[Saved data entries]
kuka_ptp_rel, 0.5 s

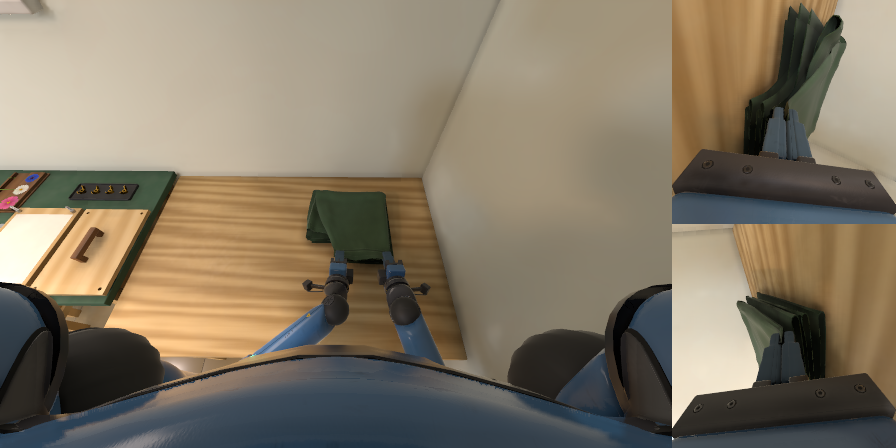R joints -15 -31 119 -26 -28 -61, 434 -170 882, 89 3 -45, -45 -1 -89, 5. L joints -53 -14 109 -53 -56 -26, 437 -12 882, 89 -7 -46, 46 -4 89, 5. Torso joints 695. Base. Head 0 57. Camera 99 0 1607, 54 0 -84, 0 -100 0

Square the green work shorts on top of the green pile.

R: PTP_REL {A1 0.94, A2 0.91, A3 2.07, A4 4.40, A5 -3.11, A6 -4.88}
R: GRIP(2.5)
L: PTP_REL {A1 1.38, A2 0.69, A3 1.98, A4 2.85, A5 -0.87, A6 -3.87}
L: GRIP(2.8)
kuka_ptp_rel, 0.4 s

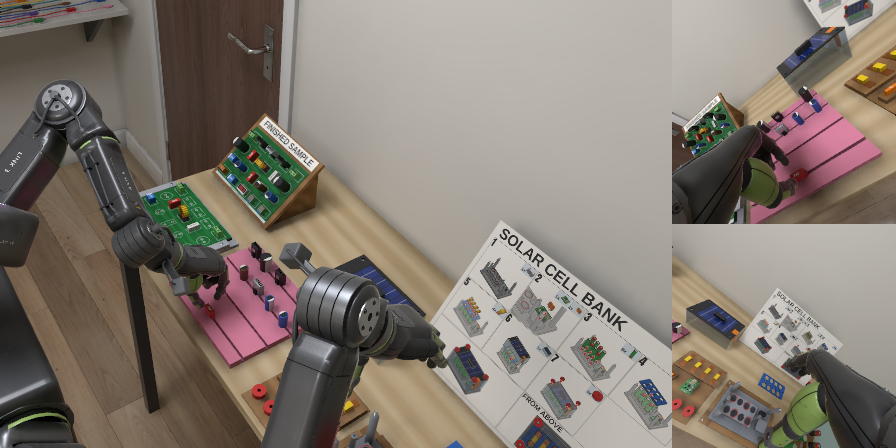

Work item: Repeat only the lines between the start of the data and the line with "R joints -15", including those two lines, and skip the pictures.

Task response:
kuka_ptp_rel, 0.5 s

R joints -15 -31 119 -26 -28 -61, 434 -170 882, 89 3 -45, -45 -1 -89, 5. L joints -53 -14 109 -53 -56 -26, 437 -12 882, 89 -7 -46, 46 -4 89, 5. Torso joints 695. Base. Head 0 57. Camera 99 0 1607, 54 0 -84, 0 -100 0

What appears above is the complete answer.